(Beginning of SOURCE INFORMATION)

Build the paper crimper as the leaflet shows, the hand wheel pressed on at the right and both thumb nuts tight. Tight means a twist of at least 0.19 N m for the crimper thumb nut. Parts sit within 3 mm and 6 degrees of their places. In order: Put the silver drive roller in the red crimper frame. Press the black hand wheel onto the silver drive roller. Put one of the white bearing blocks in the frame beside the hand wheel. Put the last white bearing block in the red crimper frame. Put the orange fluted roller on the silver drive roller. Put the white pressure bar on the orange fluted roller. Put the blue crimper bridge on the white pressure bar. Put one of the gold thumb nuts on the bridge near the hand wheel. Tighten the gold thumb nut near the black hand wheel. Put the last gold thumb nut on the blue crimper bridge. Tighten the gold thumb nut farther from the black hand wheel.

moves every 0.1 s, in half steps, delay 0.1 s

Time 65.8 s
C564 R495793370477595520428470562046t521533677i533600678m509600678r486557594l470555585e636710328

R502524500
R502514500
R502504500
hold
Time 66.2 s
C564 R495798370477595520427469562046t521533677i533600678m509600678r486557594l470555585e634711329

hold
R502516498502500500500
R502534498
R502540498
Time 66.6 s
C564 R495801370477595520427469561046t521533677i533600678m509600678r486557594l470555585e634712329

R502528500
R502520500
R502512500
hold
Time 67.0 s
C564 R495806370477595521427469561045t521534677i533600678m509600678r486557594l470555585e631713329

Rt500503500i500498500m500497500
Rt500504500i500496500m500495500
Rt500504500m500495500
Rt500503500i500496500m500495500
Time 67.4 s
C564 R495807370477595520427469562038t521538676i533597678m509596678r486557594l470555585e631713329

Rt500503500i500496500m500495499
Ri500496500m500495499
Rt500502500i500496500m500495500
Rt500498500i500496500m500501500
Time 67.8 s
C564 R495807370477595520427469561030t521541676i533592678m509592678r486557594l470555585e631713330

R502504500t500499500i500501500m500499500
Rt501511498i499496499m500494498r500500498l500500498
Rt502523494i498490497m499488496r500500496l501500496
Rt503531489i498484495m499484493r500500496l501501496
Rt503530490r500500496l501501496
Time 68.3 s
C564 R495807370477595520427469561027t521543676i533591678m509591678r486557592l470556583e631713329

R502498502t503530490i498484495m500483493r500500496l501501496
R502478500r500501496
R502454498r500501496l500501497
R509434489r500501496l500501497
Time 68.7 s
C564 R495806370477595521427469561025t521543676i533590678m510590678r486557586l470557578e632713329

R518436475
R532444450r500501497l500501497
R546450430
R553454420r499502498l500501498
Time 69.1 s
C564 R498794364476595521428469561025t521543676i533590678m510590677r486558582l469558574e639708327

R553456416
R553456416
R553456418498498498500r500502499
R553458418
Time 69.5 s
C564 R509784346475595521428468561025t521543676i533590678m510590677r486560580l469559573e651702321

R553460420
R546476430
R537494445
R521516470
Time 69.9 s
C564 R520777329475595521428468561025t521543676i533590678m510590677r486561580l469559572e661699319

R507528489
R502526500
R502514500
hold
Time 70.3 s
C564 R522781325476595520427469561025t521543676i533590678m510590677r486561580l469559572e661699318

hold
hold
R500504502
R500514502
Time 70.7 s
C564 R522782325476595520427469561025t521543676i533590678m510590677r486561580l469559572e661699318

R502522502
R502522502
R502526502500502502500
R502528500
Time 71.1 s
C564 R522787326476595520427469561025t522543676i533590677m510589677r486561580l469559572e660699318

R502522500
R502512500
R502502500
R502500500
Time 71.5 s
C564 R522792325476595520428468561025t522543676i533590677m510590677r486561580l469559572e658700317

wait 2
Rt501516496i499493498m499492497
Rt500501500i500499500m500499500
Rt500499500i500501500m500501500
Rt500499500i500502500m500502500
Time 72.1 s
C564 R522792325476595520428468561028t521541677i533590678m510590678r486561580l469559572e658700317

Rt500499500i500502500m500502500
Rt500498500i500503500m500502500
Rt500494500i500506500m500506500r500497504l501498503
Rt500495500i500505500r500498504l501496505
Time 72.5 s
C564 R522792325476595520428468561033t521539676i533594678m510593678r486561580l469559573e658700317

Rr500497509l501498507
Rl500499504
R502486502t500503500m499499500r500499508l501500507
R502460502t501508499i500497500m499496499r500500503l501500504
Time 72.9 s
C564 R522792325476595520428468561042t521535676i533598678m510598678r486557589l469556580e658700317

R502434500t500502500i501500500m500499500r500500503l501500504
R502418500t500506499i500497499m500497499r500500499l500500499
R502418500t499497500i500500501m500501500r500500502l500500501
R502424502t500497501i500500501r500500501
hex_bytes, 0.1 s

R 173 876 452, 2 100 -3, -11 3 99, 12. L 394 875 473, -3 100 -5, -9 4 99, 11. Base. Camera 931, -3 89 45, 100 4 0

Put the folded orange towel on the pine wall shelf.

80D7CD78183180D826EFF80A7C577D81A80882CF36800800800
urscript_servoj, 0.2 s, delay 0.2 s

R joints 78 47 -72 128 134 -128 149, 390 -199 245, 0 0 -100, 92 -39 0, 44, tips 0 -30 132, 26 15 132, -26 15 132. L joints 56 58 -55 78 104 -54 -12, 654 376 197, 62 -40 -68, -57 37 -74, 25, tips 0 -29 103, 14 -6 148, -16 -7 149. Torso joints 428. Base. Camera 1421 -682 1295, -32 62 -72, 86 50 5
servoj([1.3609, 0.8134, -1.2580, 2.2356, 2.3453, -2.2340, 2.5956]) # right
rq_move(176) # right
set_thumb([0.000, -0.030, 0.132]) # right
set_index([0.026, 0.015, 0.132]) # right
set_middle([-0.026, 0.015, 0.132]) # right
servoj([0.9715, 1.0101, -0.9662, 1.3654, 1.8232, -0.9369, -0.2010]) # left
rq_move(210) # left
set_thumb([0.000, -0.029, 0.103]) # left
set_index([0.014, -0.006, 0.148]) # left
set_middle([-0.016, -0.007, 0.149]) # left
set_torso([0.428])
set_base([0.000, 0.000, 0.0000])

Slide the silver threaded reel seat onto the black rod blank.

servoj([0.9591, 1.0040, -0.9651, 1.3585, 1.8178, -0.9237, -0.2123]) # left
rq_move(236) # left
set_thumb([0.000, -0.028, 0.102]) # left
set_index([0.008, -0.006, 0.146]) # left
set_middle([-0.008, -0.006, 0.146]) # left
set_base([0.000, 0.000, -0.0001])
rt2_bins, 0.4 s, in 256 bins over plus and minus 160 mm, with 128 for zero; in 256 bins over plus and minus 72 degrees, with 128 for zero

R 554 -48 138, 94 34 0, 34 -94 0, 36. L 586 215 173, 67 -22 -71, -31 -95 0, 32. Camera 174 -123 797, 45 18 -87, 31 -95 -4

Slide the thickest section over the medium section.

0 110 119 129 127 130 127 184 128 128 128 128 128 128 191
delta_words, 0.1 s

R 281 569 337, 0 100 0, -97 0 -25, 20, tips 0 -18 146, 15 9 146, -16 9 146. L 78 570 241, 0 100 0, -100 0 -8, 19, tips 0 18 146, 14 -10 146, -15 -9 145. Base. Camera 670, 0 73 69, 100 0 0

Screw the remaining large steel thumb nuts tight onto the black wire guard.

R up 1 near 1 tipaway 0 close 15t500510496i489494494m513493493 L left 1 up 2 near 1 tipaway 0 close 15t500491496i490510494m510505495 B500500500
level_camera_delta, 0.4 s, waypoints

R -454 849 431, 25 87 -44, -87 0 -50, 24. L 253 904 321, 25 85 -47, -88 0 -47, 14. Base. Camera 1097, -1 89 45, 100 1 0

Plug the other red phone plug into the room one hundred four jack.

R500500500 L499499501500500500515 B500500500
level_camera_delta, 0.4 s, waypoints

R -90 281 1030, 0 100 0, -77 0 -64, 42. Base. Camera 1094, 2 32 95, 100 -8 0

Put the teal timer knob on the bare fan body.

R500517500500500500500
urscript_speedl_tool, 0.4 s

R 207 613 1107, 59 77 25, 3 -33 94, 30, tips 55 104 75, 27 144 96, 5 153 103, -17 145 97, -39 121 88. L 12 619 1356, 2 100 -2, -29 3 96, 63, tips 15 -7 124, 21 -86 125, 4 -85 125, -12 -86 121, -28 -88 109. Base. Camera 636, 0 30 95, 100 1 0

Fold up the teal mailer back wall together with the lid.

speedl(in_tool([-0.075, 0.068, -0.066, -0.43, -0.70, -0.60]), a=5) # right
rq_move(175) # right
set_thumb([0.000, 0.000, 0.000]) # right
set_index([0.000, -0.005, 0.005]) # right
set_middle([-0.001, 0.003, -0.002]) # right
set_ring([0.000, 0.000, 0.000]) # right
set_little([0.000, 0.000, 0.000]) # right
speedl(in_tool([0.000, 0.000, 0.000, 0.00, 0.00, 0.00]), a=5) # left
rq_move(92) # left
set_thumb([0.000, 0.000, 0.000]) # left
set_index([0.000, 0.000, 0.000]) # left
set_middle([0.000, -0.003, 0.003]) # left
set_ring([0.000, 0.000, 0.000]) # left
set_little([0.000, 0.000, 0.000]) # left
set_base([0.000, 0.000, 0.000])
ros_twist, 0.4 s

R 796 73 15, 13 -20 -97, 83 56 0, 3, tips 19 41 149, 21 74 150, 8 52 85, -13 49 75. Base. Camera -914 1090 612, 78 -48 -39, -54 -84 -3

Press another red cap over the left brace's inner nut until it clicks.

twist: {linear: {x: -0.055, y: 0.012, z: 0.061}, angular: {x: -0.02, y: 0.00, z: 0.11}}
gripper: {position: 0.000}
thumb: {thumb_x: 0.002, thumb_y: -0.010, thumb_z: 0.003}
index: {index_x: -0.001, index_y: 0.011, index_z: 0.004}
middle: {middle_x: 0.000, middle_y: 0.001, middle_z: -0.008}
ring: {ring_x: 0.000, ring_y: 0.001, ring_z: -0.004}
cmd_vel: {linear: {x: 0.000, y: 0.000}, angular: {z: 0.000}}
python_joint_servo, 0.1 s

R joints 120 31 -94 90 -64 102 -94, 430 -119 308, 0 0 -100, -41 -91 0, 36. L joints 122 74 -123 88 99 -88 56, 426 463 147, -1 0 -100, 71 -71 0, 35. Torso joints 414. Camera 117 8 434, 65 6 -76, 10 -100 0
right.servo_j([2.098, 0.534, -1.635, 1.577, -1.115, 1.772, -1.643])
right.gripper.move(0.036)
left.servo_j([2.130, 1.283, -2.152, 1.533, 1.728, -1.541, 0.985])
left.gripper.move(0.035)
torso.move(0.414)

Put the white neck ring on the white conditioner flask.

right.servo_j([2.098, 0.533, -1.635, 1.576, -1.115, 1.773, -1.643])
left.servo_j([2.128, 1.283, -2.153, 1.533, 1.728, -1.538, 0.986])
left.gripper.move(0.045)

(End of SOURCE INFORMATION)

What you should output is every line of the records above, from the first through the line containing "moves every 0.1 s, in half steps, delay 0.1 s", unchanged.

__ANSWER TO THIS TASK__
Build the paper crimper as the leaflet shows, the hand wheel pressed on at the right and both thumb nuts tight. Tight means a twist of at least 0.19 N m for the crimper thumb nut. Parts sit within 3 mm and 6 degrees of their places. In order: Put the silver drive roller in the red crimper frame. Press the black hand wheel onto the silver drive roller. Put one of the white bearing blocks in the frame beside the hand wheel. Put the last white bearing block in the red crimper frame. Put the orange fluted roller on the silver drive roller. Put the white pressure bar on the orange fluted roller. Put the blue crimper bridge on the white pressure bar. Put one of the gold thumb nuts on the bridge near the hand wheel. Tighten the gold thumb nut near the black hand wheel. Put the last gold thumb nut on the blue crimper bridge. Tighten the gold thumb nut farther from the black hand wheel.

moves every 0.1 s, in half steps, delay 0.1 s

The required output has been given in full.